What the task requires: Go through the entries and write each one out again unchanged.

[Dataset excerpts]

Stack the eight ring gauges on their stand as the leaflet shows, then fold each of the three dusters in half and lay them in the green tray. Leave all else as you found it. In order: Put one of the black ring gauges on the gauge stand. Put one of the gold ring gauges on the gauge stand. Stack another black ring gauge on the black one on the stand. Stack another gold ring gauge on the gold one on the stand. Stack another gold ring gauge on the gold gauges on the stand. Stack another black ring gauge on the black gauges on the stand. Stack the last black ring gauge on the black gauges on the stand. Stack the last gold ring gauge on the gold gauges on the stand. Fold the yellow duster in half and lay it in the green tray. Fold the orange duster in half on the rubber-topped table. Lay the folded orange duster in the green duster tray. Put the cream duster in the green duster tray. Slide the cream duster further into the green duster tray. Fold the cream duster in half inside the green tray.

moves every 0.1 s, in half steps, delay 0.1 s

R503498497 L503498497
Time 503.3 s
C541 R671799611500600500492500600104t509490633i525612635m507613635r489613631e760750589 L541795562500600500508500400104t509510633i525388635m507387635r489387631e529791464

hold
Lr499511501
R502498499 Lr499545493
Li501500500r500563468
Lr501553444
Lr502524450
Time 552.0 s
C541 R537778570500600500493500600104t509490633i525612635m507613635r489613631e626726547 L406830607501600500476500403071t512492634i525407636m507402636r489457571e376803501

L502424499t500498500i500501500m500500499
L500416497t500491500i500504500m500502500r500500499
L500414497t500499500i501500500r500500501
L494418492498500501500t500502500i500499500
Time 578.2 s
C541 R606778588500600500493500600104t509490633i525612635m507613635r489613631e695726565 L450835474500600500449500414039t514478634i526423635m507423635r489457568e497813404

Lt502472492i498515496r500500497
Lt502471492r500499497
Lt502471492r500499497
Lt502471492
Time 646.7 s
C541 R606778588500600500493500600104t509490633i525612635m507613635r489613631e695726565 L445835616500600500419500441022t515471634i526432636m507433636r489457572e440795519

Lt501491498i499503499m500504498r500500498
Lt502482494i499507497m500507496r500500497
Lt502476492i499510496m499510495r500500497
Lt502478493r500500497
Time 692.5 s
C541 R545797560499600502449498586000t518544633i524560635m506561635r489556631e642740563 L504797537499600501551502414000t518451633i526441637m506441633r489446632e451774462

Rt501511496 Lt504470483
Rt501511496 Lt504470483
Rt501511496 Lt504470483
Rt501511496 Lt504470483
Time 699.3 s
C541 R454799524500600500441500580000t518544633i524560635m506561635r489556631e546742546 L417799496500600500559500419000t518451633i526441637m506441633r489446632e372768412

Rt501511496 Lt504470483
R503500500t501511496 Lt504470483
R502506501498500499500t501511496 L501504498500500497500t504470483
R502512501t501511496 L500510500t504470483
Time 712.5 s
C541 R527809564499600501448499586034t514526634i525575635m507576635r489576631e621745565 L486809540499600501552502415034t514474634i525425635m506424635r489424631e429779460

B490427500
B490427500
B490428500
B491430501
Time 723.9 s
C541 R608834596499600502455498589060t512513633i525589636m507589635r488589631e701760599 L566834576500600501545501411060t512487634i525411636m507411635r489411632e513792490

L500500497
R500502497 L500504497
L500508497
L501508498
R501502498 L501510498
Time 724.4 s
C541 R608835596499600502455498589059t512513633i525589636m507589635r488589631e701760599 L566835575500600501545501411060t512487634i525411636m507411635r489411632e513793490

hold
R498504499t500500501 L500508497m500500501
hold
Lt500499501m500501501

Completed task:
Stack the eight ring gauges on their stand as the leaflet shows, then fold each of the three dusters in half and lay them in the green tray. Leave all else as you found it. In order: Put one of the black ring gauges on the gauge stand. Put one of the gold ring gauges on the gauge stand. Stack another black ring gauge on the black one on the stand. Stack another gold ring gauge on the gold one on the stand. Stack another gold ring gauge on the gold gauges on the stand. Stack another black ring gauge on the black gauges on the stand. Stack the last black ring gauge on the black gauges on the stand. Stack the last gold ring gauge on the gold gauges on the stand. Fold the yellow duster in half and lay it in the green tray. Fold the orange duster in half on the rubber-topped table. Lay the folded orange duster in the green duster tray. Put the cream duster in the green duster tray. Slide the cream duster further into the green duster tray. Fold the cream duster in half inside the green tray.

moves every 0.1 s, in half steps, delay 0.1 s

R503498497 L503498497
Time 503.3 s
C541 R671799611500600500492500600104t509490633i525612635m507613635r489613631e760750589 L541795562500600500508500400104t509510633i525388635m507387635r489387631e529791464

hold
Lr499511501
R502498499 Lr499545493
Li501500500r500563468
Lr501553444
Lr502524450
Time 552.0 s
C541 R537778570500600500493500600104t509490633i525612635m507613635r489613631e626726547 L406830607501600500476500403071t512492634i525407636m507402636r489457571e376803501

L502424499t500498500i500501500m500500499
L500416497t500491500i500504500m500502500r500500499
L500414497t500499500i501500500r500500501
L494418492498500501500t500502500i500499500
Time 578.2 s
C541 R606778588500600500493500600104t509490633i525612635m507613635r489613631e695726565 L450835474500600500449500414039t514478634i526423635m507423635r489457568e497813404

Lt502472492i498515496r500500497
Lt502471492r500499497
Lt502471492r500499497
Lt502471492
Time 646.7 s
C541 R606778588500600500493500600104t509490633i525612635m507613635r489613631e695726565 L445835616500600500419500441022t515471634i526432636m507433636r489457572e440795519

Lt501491498i499503499m500504498r500500498
Lt502482494i499507497m500507496r500500497
Lt502476492i499510496m499510495r500500497
Lt502478493r500500497
Time 692.5 s
C541 R545797560499600502449498586000t518544633i524560635m506561635r489556631e642740563 L504797537499600501551502414000t518451633i526441637m506441633r489446632e451774462

Rt501511496 Lt504470483
Rt501511496 Lt504470483
Rt501511496 Lt504470483
Rt501511496 Lt504470483
Time 699.3 s
C541 R454799524500600500441500580000t518544633i524560635m506561635r489556631e546742546 L417799496500600500559500419000t518451633i526441637m506441633r489446632e372768412

Rt501511496 Lt504470483
R503500500t501511496 Lt504470483
R502506501498500499500t501511496 L501504498500500497500t504470483
R502512501t501511496 L500510500t504470483
Time 712.5 s
C541 R527809564499600501448499586034t514526634i525575635m507576635r489576631e621745565 L486809540499600501552502415034t514474634i525425635m506424635r489424631e429779460

B490427500
B490427500
B490428500
B491430501
Time 723.9 s
C541 R608834596499600502455498589060t512513633i525589636m507589635r488589631e701760599 L566834576500600501545501411060t512487634i525411636m507411635r489411632e513792490

L500500497
R500502497 L500504497
L500508497
L501508498
R501502498 L501510498
Time 724.4 s
C541 R608835596499600502455498589059t512513633i525589636m507589635r488589631e701760599 L566835575500600501545501411060t512487634i525411636m507411635r489411632e513793490

hold
R498504499t500500501 L500508497m500500501
hold
Lt500499501m500501501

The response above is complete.